The use of a facility also creates a greater financial opportunity to donate the proceeds to community organizations, Hamilton said.

“We have done what other rodeo associations are still struggling with and that is giving money back to the communities,” Hamilton said. “If we can continue to give back, then we remain a respected organization within the community. We don’t want to look at being big again, but being intelligent about how we operate.”

Last year, the Greater Palm Springs Chapter donated money to the Palm Springs Sisters of Perpetual Indulgence, the Palm Springs Leather Order of the Desert and the city of Banning Youth Foundation Awards program. “We hope to expand on that this year,” Hamilton said.

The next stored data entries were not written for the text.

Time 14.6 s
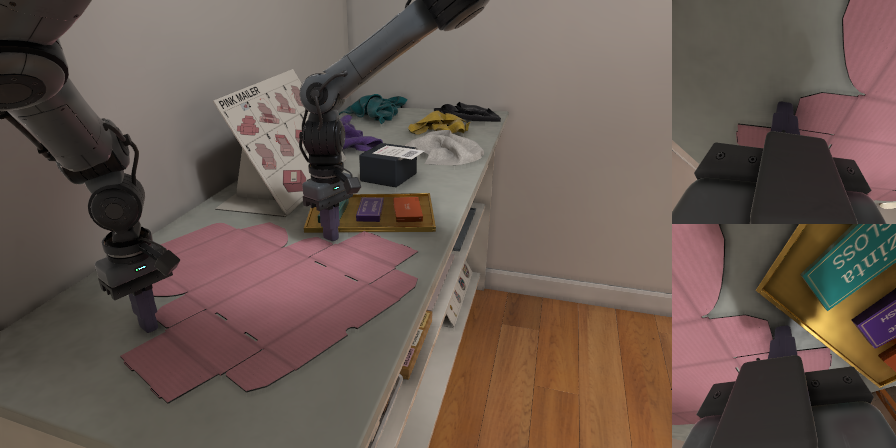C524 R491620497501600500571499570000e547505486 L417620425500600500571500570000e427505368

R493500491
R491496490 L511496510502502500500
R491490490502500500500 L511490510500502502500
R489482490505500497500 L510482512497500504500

While social activities have been incorporated over the years to draw in more of the non-rodeo crowd, the competition run over two days remains the center of attraction. Hamilton said the difference between gay and straight rodeos is the way men and women compete. In a gay rodeo, men and women can compete in any event but will be judged only against their gender, while in straight rodeo there are gender specific events.

Galloway said she witnessed women step forward to participate or help administrate from the beginning. “As a woman, it was heartening to see that,” Galloway said.

Even 30 years since some of the first gay rodeos were held, the event remains an opportunity to show how rodeos can be a platform for inclusion that Galloway and Hamilton both found.

“Even in 2013, there are a lot of people who don’t know that it’s OK to be exactly who they want to be,” Hamilton said. “So, if we can help that a little bit then we will, and we’ll continue to represent and show what we’re like and inspire others to be who they want to be.”